A doença de Alzheimer entrou no cenário da saúde mundial de forma repentina, trazendo consigo grande apreensão. Em um momento em que a duração da vida das pessoas se prolongava como nunca antes, e as expectativas para uma velhice longa e produtiva eram grandes, os diagnósticos se tornaram cada vez mais numerosos.
Mesmo entre celebridades, em que se acreditava haver o estilo de vida mais saudável possível, a doença surgiu, subtraindo o passado das mentes, como um ladrão contra o qual não se podia fazer muito. Ronald Reagan, quadragésimo presidente americano, foi um dos diagnósticos que causou grande comoção pública. Ele faleceu em 2004, sem saber que havia governado uma das maiores potências do mundo durante a Guerra Fria.
Contudo, como toda dor, a doença trouxe consigo "uma porta" para mais conhecimento e possíveis caminhos para a vida, que tinha que continuar. Graças a isso, hoje temos mais recursos que permitem prevenção e, muitas vezes, tratamento em um nível mais elevado do que já foi possível.
Provamos cientificamente o que já se percebia por instinto: somos "animais" sociáveis por herança dos nossos genes de mamíferos, e, com isso, ter uma vida saudável entre nossos familiares e pares é proteção contra a perda das nossas próprias referências. Parece que a presença física daqueles por quem nutrimos amor, e que nos retribuem da mesma forma, cria uma rede que constantemente nos lembra de quem somos.
Tudo o que facilita esse contato social entrou na lista de prevenção: cuidados precoces de distúrbios visuais, auditivos e até mesmo o grau de instrução se mostraram eficientes para manter nosso cérebro saudável. Todos esses fatores devem fazer parte de políticas públicas de prevenção ao Alzheimer e trazem uma boa dose de esperança aos olhos comprometidos com o estudo e tratamento da condição.
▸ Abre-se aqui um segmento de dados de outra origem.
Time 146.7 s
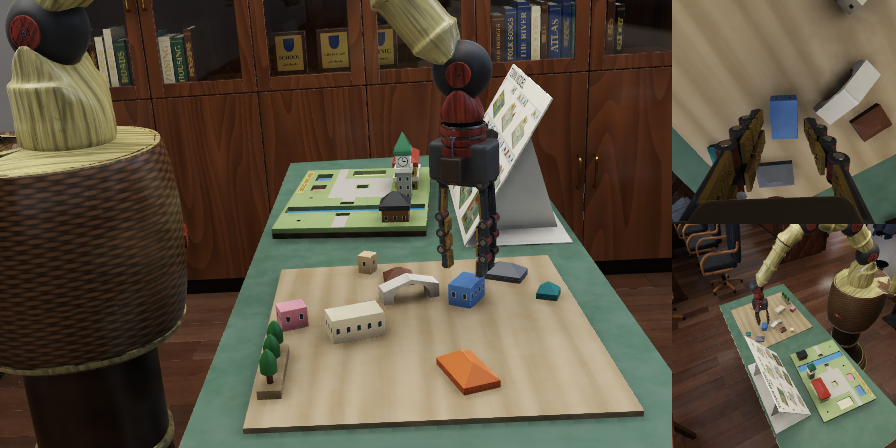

Claro, esse conhecimento teve um preço. Toda porta tem sua chave, e essa nos custou uma boa dose de coragem para olharmos um medo que há muito demandava ser visto.
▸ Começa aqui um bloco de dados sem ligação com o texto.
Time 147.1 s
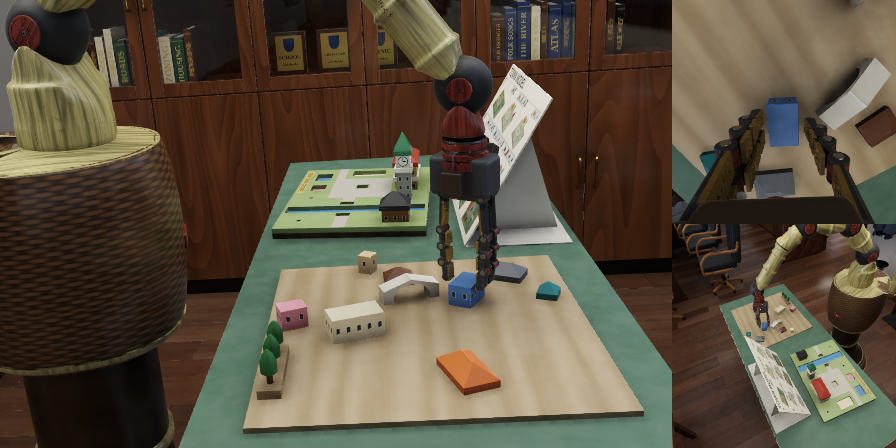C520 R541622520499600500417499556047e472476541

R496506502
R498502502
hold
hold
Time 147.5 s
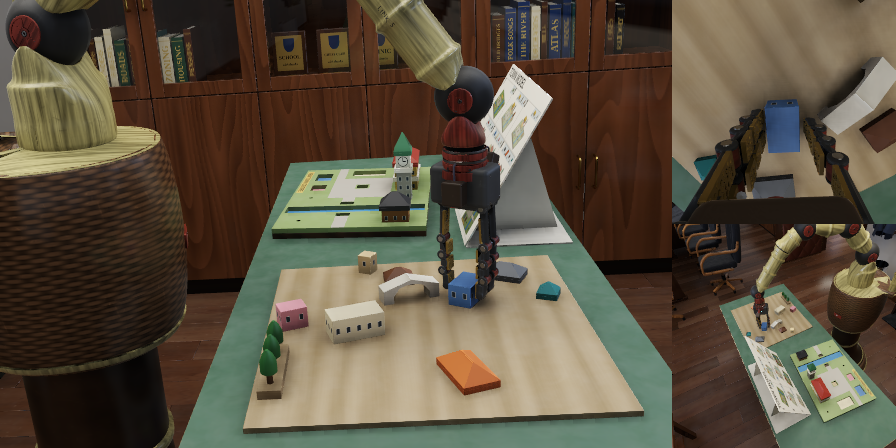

Quem somos nós? No que nos baseamos para responder a isso? Onde está a nossa essência? Qual parte do meu corpo é a mais essencial para quem eu sou? Caso eu acredite que o "Alexandre" está, digamos, mais no meu fígado do que em outros "lugares", e eu tiver cirrose, serei menos eu?
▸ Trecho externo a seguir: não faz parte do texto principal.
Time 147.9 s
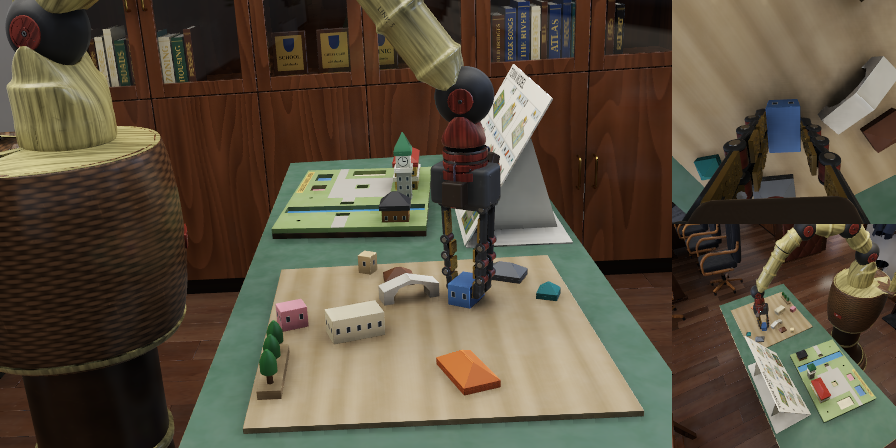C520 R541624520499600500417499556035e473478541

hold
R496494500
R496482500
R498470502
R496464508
O cérebro e seu funcionamento são responsáveis por muitas de nossas capacidades, entre elas a de exteriorizar nosso comportamento social. Uma apraxia nesse órgão fará grande diferença em como nos apresentamos aos outros, mas não "apaga" quem nós somos. Não invalida tudo o que vivemos. Dar à doença esse poder seria excessivo.
Somos o campo que se manifesta no nosso corpo e o torna sagrado, e não meramente um produto do seu funcionamento e metabolismo. Nossa existência está calcada no que tocamos e sentimos, em nossas tristezas, alegrias e lembranças, é verdade. Contudo, o propósito que alinhou essas experiências e as nutriu com a energia da vida está no campo invisível que nos acompanha desde o nascimento e nele permanece intangível, independentemente dos obstáculos da nossa jornada terrena.